Biden has always talked about the need for a “just transition”. Now, it is important to flesh out exactly how this will work.
Creating jobs
Biden's clean-energy pledges include creating jobs in "climate-smart agriculture, resilience, and conservation, including 250,000 jobs plugging abandoned oil and natural gas wells and reclaiming abandoned coal, hardrock, and uranium mines."
For Biden’s climate-change plan to succeed, he needs to bring on board his worried critics as well as his cheerful supporters.
Otherwise, he risks getting the kind of reaction we have seen from Gregg Abbott, governor of oil and gas state Texas, who wants to take Biden to court.
As one of the state’s top media outlets, the Houston Chronicle, said in an editorial, Abbott’s “head in the sand” reaction is not just unimaginative, it’s dangerous.
“Houston-centered energy industry can either lead an orderly, decades-long transition away from fossil fuels or risk oblivion as fast-moving market forces and rising climate catastrophes limit its choices,” argued the paper.
Texas produces a significant portion of US oil and gas. Fortunately, it also already has a major wind and solar sector.
Transition challenges
But transition certainly raises difficult issues. Moves to shut down coal mines and cancel new oil-pipeline projects, such as Keystone XL, cause direct and indirect job losses.
Vast new employment opportunities should arise in renewable energy projects and the production of electric vehicles.

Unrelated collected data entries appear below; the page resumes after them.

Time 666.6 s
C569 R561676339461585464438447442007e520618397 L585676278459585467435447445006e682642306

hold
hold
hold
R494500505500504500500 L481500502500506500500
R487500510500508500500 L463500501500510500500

But the jobs may not be created in the same places, and not every oil worker can morph into a wind or IT technician.
Equally, oil and gas workers are proud of their industries and will not necessarily adopt a new culture of renewables and electrons with ease.
Jobs can go quickly, but deeper change takes time.
The US has a troubled history of leaving “rust belt” communities behind. This legacy gave impetus to a political backlash and the rise of disruptive, divisive populists such as Donald Trump.
The Political Economy Research Institute at the University of Massachusetts Amherst has predicted the oil industry will contract by 20% in the next decade and 95% from 2031 to 2050.
The natural gas industry may be sheltered from change up to 2030 but then decline by 75% to 2050, it estimates.
'Total transformation' required
States such as Colorado and New Mexico have created “just transition” offices, but federal funding is needed to do this more widely.
One way to create jobs out of the old economy is through remedial work on old oil wells.
Many workers also will be needed to make American homes more energy efficient.
But there is no going back. As Fatih Birol, executive director of the International Energy Agency, said on 13 January: “Nothing short of total transformation of our energy infrastructure is required.”
Meanwhile, French oil major Total has just bought into a huge solar project outside of Houston while Equinor and BP are pursuing big US wind projects.
European oil companies are leading the charge in the US and local ones need to catch up. Energy transformation is needed for everyone, but it needs to be accompanied by a just transition.